The lawsuit was dismissed by Cook County Judge Caroline Moreland.

In that ruling, Judge Moreland backed the city’s contention that Pinkston’s lawsuit should be barred because he did not stick with a challenge to the ticket he began through the city’s Department of Administrative Hearings.

Therefore, the judge determined, he did not exhaust the administrative hearing option available to him before filing suit in court, which the law otherwise says he must do when challenging parking tickets.

Pinkston appealed, saying that so-called exhaustion doctrine did not apply to his case.

Pinkston’s attorneys argued the case should be exempted because the improper CBD tickets were issued illegally, and should be considered void.

He further argued an appeal to the city’s administrative hearing officers would be pointless, because that department lacked the ability under the law to give him the full scope of relief he sought, including an injunction against the city forbidding them from issuing such tickets and potentially forcing the city to refund any fines paid by people who, like Pinkston, simply chose to pay the fine, rather than risk a long fight and more severe consequences down the road.

The appeals judges pulled most of Pinkston’s arguments to the curb.

For instance, they ruled the tickets were issued by the city under valid authority. So the tickets were “not ‘void,’ but merely voidable,” the majority ruled.

The justices also determined an appeal to the city’s DOAH would not have been necessarily “futile,” as Pinkston contended.

But the majority agreed with Pinkston that the city’s administrative hearings process offered Pinkston no opportunity to actually halt the alleged “routine practice” of issuing bogus CBD tickets.

The majority said they believed Pinkston should get the chance to attempt to prove his claims that the city engaged in a systemic, illegal pattern, and may owe a class of tens of thousands of others money.

“To be clear, if on remand the evidence fails to support a finding that the City is engaged in the ‘routine practice’ Mr. Pinkston has alleged, then the exhaustion doctrine will indeed apply to any attempts through this litigation to adjudicate parking tickets on an individualized basis or to review administrative decisions outside the strictures of the Administrative Review Law,” Justice Mikva wrote for the majority.

The majority also rejected the city’s attempt to argue the lawsuit should be tossed because Pinkston had “voluntarily paid” the fine.

Pinkston argued the payment was made under threats of further action against him, including late fees, interest, “immobilization of his vehicle” and possible suspension of his driver’s license, for failure to pay.

The justices said there were too many open questions remaining concerning just how “voluntary” Pinkston’s payment may have been to allow them to dismiss on those grounds at this point.

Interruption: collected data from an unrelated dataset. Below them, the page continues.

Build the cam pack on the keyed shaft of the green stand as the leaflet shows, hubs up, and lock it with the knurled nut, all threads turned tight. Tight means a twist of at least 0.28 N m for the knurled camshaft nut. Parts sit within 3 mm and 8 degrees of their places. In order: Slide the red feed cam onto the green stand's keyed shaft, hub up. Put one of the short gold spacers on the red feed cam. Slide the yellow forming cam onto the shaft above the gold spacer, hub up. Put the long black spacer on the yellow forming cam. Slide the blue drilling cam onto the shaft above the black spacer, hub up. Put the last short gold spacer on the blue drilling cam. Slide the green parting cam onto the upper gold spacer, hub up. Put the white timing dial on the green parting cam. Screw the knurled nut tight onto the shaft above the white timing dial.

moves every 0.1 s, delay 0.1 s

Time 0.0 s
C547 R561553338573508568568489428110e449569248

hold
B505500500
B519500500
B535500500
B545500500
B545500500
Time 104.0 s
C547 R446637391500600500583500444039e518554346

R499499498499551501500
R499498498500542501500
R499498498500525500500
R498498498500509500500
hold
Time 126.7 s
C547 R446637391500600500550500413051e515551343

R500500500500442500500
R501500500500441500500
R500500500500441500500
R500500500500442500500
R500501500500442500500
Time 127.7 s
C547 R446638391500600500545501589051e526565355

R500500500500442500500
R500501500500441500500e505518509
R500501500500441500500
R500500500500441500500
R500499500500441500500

In dissent, Justice Oden Johnson said the majority erred in determining Pinkston should get another shot at pressing his claims.

Oden Johnson said the law does not give the courts the ability to even consider challenges to parking tickets until the administrative hearing process has been completed and exhausted.

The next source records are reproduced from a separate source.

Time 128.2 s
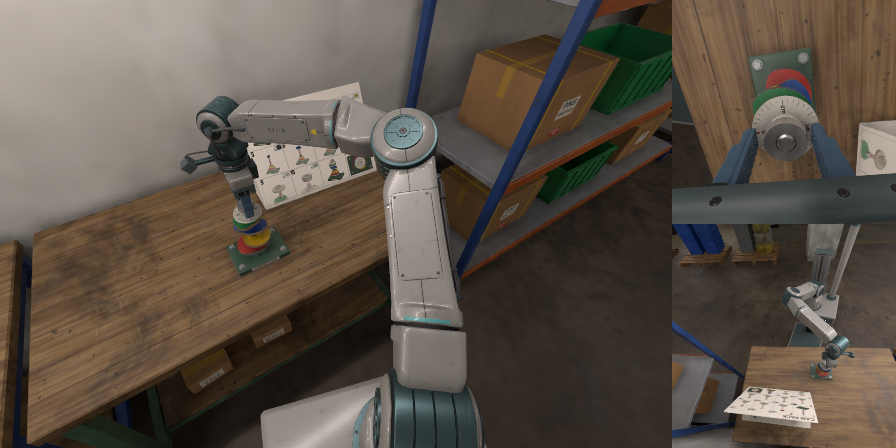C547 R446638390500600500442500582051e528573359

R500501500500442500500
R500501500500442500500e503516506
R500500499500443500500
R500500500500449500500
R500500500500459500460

To allow this case to proceed, she said, the courts must first know if the tickets were lawfully issued or not, a task she said should be assigned to the city’s Administrative Hearings Department.

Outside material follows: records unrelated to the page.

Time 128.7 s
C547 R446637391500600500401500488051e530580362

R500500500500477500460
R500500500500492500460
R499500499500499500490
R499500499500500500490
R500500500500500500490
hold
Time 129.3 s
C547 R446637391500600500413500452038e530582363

“I disagree with the majority’s holding that plaintiff meets an exception to the exhaustion of remedies doctrine, namely that the DOAH could not provide him with the ultimate relief he sought,” Oden Johnson wrote. “Such relief is premised on the factual finding of whether such ticket for illegally parking within the Central Business District was proper, which is squarely within the authority of the DOAH and not the circuit court.

“Additionally, until such factual determination is made, I do not believe that we can reach the issue of whether the City’s alleged practice is systemic or not.”

The city has been represented by attorneys from its Department of Law.

The appellate panel reversed Judge Moreland’s judgment, and remanded the case to the Cook County courts for further proceedings.